Con no menos compulsión que los adictos a estos jueguecitos que reducen el mundo y el ocio a las pulgadas de una pantalla, Rajoy se afana por completar los cromos que le faltan en su álbum para ser presi, que mola mucho y se puede fardar mogollón con los colegas. Fardar no, lo siguiente. Lo siguiente porque sin ser muy, lo que se dice muy inteligente, ni poseer un catálogo lo que se dice un amplio catálogo de habilidades sociales, quizá siga siendo el sheriff del poblado hispano.

En las primeras operaciones en las Cortes, Rajoy no ha demostrado gran exquisitez a la hora de buscar apoyos, pues los pactos con quienes quieren romper el tablero no parecen muy adecuados si se trata de poner en orden las fichas para poder empezar la partida. Hay actitudes en las que la pulcritud es síntoma de dignidad, pues su exigencia impide infecciones en los órganos vitales de la ética.

Pero la dignidad no vive sus mejores momentos. Las ideologías y el apego al poder y sus anexos se esfuerzan por tomar decisiones de orden práctico e interesado, siempre, eso sí, bajo la inmaculada presentación de un lujoso papel de regalo. Bombas éticas en envases de pastelería.

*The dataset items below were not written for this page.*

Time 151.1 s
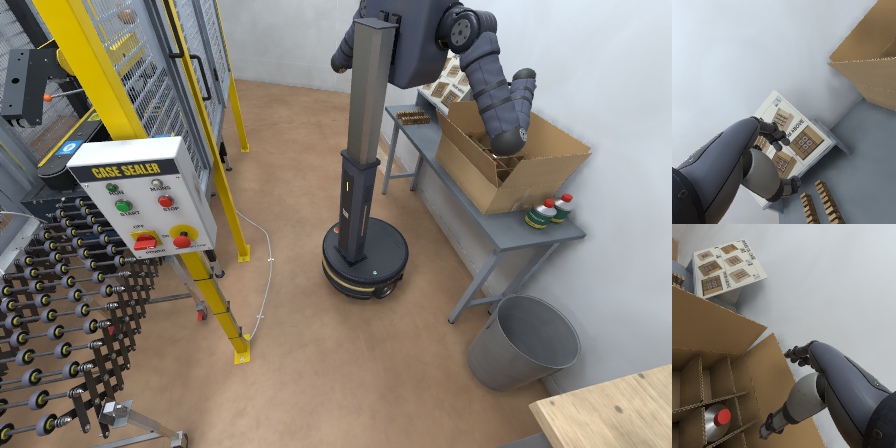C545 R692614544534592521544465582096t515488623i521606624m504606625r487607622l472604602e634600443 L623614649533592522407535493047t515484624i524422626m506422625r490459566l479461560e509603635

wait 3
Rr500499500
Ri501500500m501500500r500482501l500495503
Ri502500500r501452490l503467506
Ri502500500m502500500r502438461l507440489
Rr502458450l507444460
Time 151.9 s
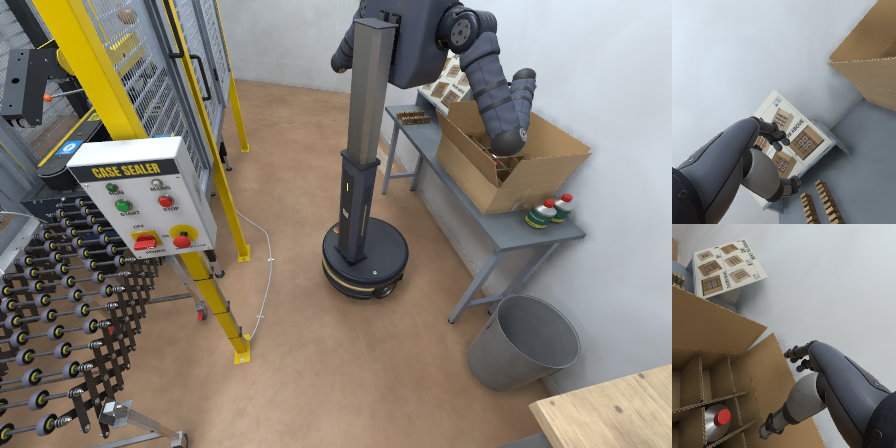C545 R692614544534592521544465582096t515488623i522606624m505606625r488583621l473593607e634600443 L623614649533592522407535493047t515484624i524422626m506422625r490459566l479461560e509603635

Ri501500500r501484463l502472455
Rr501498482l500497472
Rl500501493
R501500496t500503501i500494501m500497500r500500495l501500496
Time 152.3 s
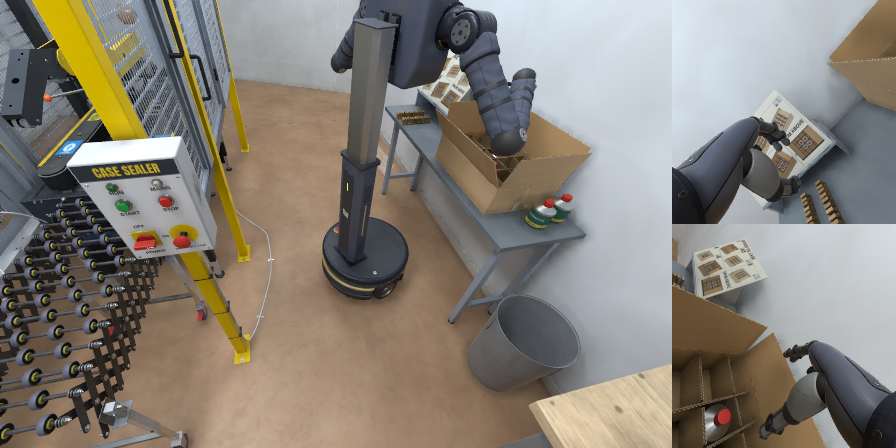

Para contrarrestar esta corriente, o como consecuencia de ella, los políticos proclaman que dignifican todo: una fosa de represaliados, una cabalgata variopinta o una romería de mineros.

Dignificar es creer que la dignidad se regala, y eso es una ofensa para todo ser humano que es digno (cuando se es) sin que nadie se lo recuerde. Dentro de poco dignificarán a los Pokémon. Tiempo.